AP Statistics Cumulative AP Exam Study Guide Notes

AP Statistics Cumulative AP Exam Study Guide

Statistics

Statistics is the science of collecting, analyzing, and drawing conclusions from data.
Descriptive statistics involve methods of organizing and summarizing data.
Inferential statistics involve making generalizations from a sample to the population.

Basic Definitions

Population: An entire collection of individuals or objects.
Sample: A subset of the population selected for study.
Variable: Any characteristic whose value changes.
Data: Observations on single or multi-variables.

Types of Variables

Categorical (Qualitative): Basic characteristics.
Numerical (Quantitative): Measurements or observations of numerical data.
- Discrete: Listable sets (counts).
- Continuous: Any value over an interval of values (measurements).
Univariate: One variable.
Bivariate: Two variables.
Multivariate: Many variables.

Distributions

Symmetrical: Data on which both sides are fairly the same shape and size (Bell Curve).
Uniform: Every class has an equal frequency (number) (a rectangle).
Skewed: One side (tail) is longer than the other side.
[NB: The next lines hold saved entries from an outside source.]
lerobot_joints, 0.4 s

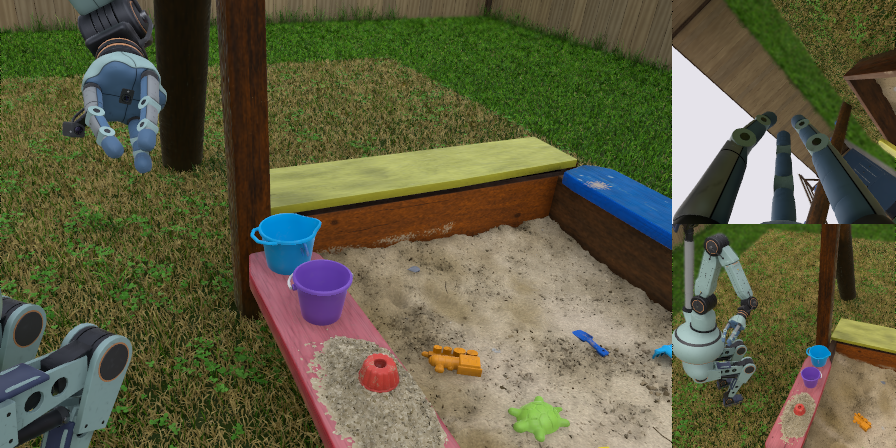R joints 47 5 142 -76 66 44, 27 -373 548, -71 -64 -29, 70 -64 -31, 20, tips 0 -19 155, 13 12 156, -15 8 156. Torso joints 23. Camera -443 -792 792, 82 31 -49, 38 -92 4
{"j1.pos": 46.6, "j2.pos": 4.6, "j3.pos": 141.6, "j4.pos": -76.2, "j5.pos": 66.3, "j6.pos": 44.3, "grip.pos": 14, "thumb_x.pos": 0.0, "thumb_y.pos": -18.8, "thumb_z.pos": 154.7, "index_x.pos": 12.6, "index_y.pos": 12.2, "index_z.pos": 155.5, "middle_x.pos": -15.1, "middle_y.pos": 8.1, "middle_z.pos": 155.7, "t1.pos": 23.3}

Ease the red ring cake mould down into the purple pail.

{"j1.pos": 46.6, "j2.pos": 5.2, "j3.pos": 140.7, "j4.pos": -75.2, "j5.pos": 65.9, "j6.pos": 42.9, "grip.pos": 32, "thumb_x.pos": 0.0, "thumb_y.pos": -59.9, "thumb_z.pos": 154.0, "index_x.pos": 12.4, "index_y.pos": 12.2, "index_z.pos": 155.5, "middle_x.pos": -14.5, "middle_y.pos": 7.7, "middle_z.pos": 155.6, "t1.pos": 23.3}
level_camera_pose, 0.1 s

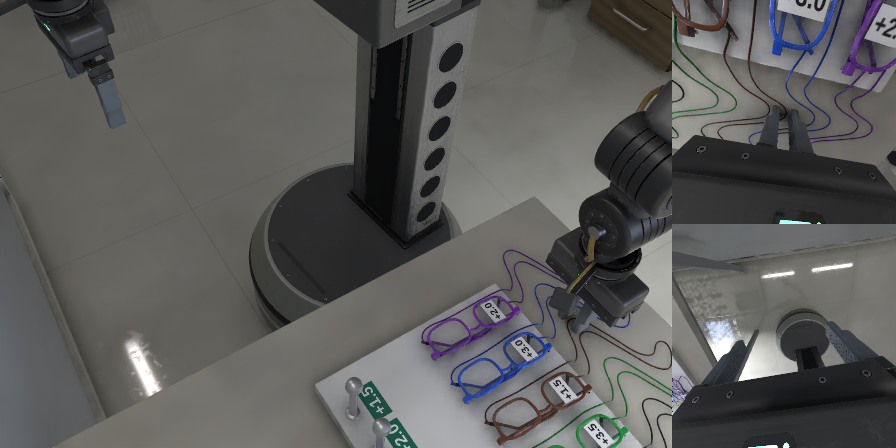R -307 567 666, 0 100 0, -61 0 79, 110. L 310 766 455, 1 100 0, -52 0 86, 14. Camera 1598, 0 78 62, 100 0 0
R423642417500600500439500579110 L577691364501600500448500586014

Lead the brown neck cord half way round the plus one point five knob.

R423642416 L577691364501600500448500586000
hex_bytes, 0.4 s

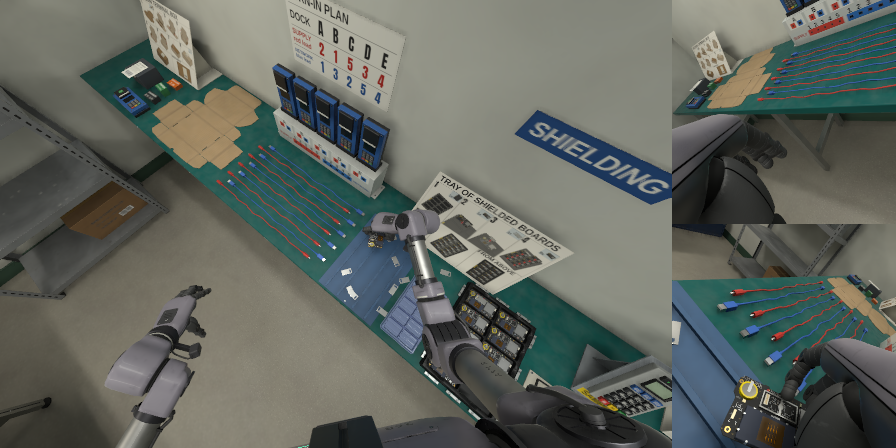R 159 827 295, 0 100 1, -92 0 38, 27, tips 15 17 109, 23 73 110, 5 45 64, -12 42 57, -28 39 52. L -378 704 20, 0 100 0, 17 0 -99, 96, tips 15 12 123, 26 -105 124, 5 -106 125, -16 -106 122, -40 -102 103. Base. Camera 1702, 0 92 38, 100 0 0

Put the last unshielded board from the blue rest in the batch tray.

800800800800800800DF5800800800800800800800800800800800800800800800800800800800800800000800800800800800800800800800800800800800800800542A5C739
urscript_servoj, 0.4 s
The skewness is in the direction that the tail points (left or right).
Bimodal: Data of two or more classes have large frequencies separated by another class between them (double hump camel).

Describing Numerical Graphs: S.O.C.S.

Shape: Overall type (symmetrical, skewed right, skewed left, uniform, or bimodal).
Outliers: Gaps, clusters, etc.
Center: Middle of the data (mean, median, and mode).
Spread: Refers to variability (range, standard deviation, and IQR).
Everything must be in context to the data and situation of the graph.
When comparing two distributions – MUST use comparative language!

Parameter vs. Statistic

Parameter: Value of a population (typically unknown).
Statistic: A calculated value about a population from a sample(s).

Measures of Center

Median: The middle point of the data (50th percentile) when the data is in numerical order. If two values are present, then average them together.
Mean: μ is for a population (parameter) and \bar{x} is for a sample (statistic).
Mode: Occurs the most in the data. There can be more than one mode, or no mode at all if all data points occur once.

Variability

Allows statisticians to distinguish between usual and unusual occurrences.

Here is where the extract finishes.